The inheritance of loss and shared history

It is 1914 in the small German town of Altona, when from the workbench of Johann Blumenthal, master silversmith and a Jew, comes the exquisite music box engraved “For Paul, with love” — a treasure which will become his young son’s last link to his father. 

Hannah Johnson Published 25.07.18, 12:00 AM
The Silver Music Box by Mina Baites (Amazon Crossing, Rs 299) 

It is 1914 in the small German town of Altona, when from the workbench of Johann Blumenthal, master silversmith and a Jew, comes the exquisite music box engraved “For Paul, with love” — a treasure which will become his young son’s last link to his father. 

In London, 1963, the latest owner Lilian Morrison holds it in her hands, forced to ask some world-altering questions. Though the lives in this novel may not be as constant as the silver, the music box forges connections and reconnections between a family fragmented by the two world wars, resisting the division of years and miles, and providing the powerful clues that Lilian, who was adopted as a child, will need to unravel her past. 

In this touching novel, translated from the German original by Alison Layland, Mina Baites takes the reader on a poignant and harrowing journey through Europe and beyond, capturing the gradual encroach of Hitler’s tyranny and the loss of Jewish rights as told through the eyes of one dispersing family. 

The novel is rich with historical context, displaying an educated knowledge of the many challenges the Blumenthals and those like them would have faced, and the grave cautions that must have been taken. While the narrative is ever-conscious of the gulfs that divide them, it at the same time displays a Dickensian way of weaving the characters back together. 
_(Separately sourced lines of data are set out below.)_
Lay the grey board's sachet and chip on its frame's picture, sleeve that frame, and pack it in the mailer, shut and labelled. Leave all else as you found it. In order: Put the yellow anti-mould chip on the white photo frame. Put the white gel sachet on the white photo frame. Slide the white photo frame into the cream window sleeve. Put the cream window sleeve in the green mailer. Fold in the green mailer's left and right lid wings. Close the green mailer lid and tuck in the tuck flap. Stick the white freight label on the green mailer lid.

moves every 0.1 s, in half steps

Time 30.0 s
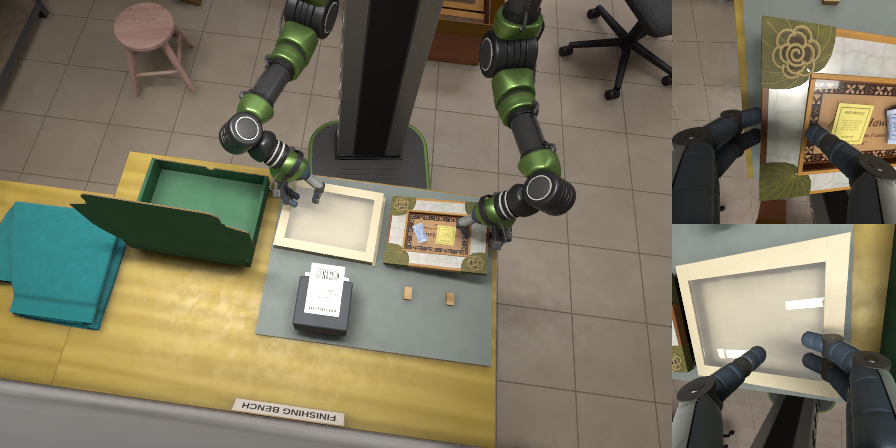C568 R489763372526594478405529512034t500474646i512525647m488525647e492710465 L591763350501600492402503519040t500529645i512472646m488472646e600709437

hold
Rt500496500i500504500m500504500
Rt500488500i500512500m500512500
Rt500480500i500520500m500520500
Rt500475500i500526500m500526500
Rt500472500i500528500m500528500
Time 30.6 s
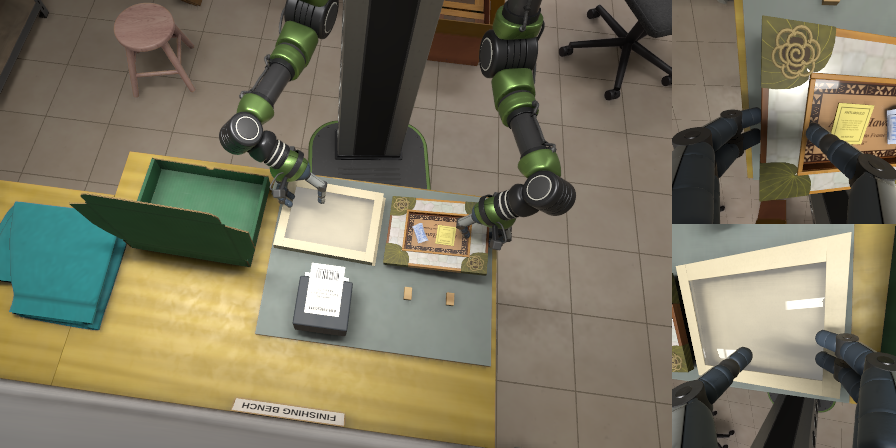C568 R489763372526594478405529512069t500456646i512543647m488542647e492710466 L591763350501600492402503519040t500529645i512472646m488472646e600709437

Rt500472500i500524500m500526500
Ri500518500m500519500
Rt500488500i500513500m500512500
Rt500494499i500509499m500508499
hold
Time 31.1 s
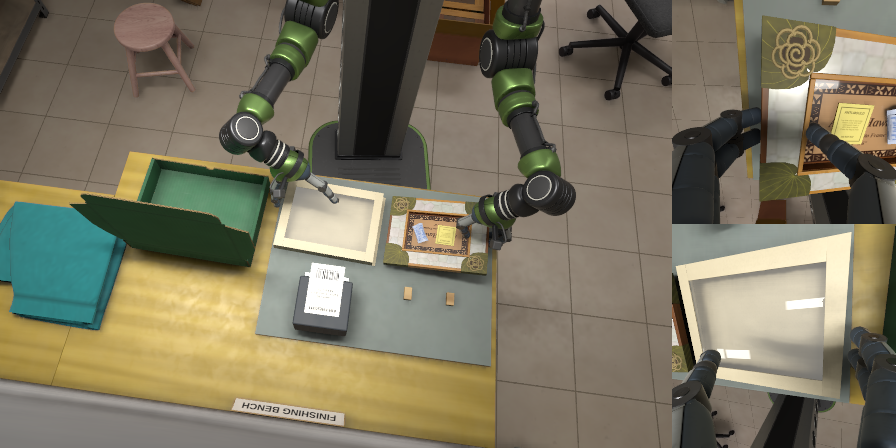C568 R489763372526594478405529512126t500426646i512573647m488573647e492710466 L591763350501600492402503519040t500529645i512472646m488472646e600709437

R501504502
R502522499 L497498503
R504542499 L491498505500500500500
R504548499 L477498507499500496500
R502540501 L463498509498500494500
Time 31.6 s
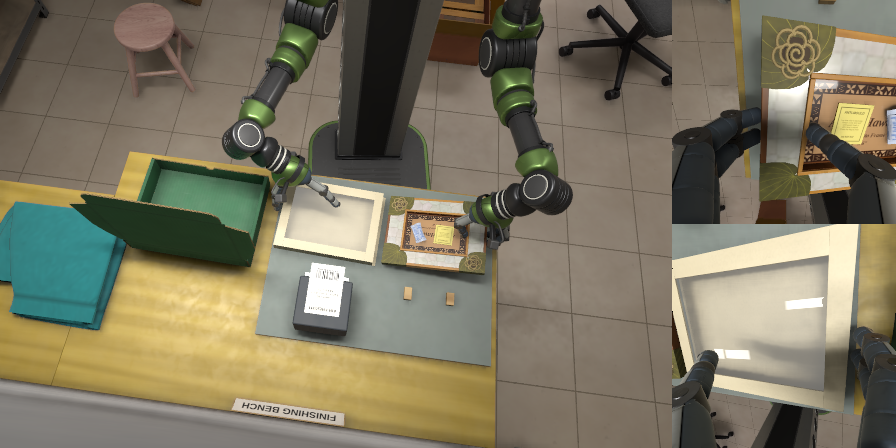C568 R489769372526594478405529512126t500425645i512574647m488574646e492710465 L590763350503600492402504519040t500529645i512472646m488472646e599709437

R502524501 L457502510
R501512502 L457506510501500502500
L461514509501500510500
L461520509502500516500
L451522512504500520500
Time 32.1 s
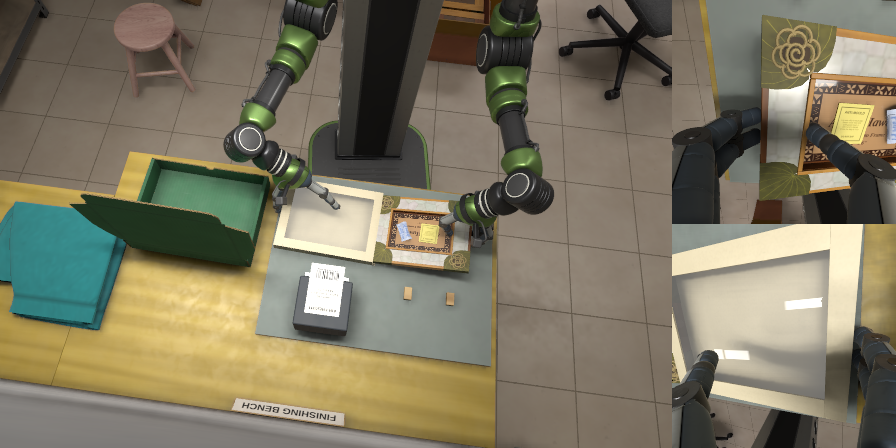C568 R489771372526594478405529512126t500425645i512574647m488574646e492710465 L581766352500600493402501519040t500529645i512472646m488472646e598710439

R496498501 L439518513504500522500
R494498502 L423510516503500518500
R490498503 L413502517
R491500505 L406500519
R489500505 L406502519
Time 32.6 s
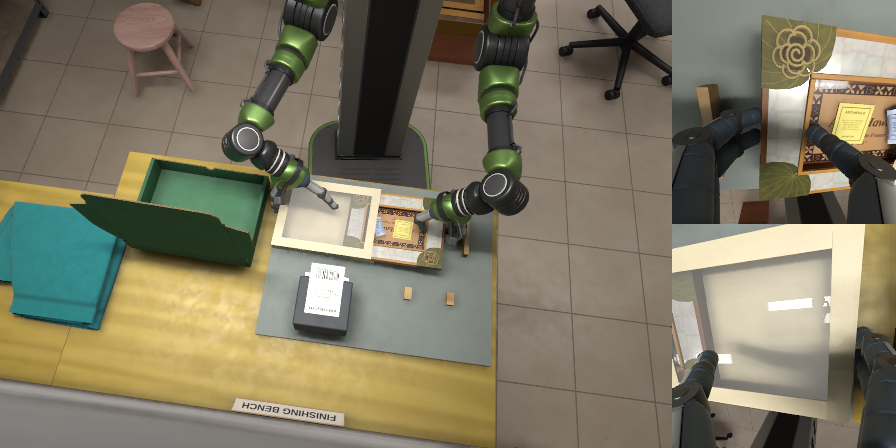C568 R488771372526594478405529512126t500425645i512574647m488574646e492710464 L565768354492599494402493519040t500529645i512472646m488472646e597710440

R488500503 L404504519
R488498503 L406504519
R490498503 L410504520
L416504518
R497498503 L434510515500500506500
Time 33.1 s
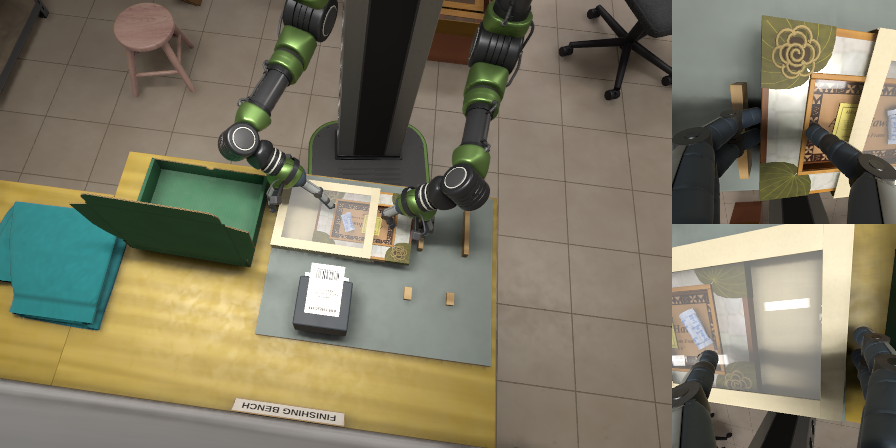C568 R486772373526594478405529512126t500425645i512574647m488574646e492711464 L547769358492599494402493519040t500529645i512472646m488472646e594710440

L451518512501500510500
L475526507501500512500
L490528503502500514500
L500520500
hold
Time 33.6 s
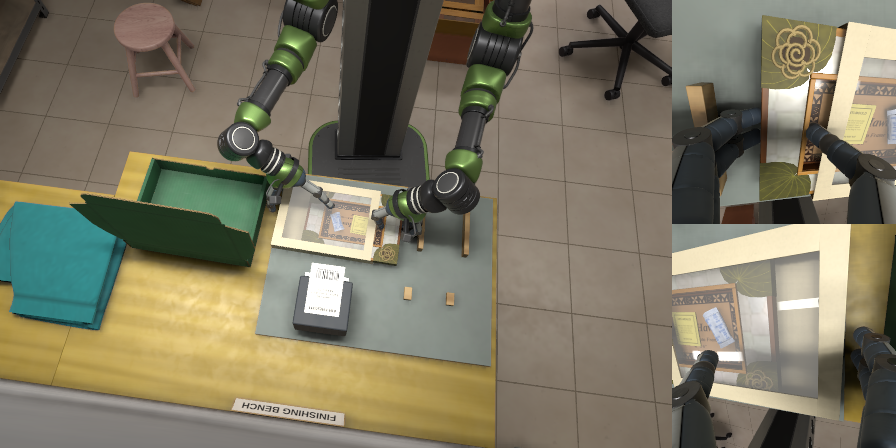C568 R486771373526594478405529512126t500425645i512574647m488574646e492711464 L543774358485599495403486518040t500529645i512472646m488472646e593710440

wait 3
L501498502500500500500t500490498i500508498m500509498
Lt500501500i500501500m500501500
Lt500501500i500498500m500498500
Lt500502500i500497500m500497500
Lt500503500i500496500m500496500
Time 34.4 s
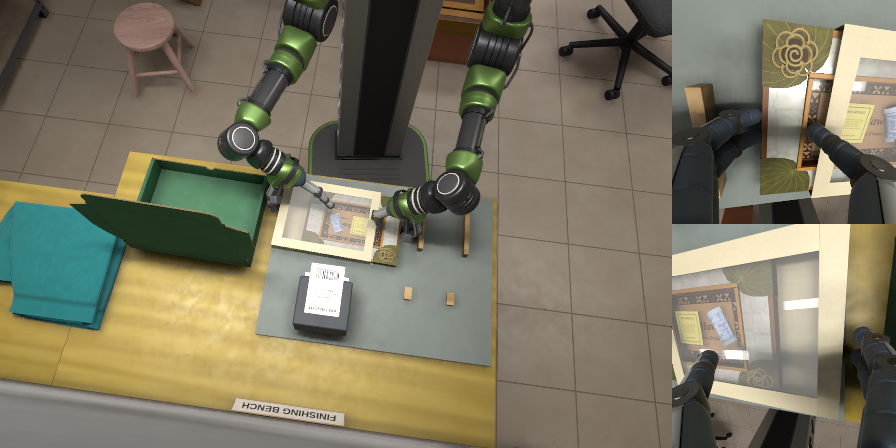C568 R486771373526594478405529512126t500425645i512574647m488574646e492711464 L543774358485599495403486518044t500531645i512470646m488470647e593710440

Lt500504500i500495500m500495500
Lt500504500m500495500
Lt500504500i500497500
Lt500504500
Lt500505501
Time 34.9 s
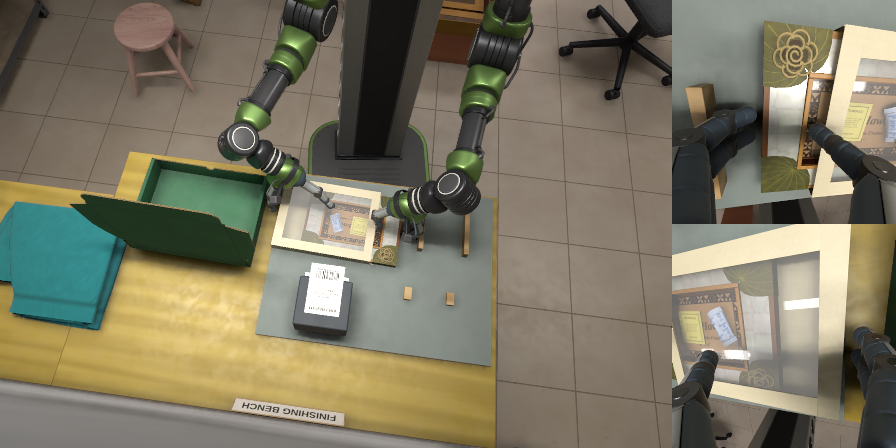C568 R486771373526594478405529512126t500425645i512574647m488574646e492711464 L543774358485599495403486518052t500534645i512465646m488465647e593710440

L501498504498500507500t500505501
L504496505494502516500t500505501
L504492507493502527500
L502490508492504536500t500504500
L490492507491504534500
The novel is preoccupied with absent loved ones, recalling them so frequently that they almost seem present, populating the text like ghosts. However, it is not mainly about loss, but inheritance, and the inheritance of so much more than mere objects: of memories, history and identity. It is a moving depiction of a past that we cannot and should not forget, least of all now. 

The second instalment, Dreams of Silver, is scheduled for release in November.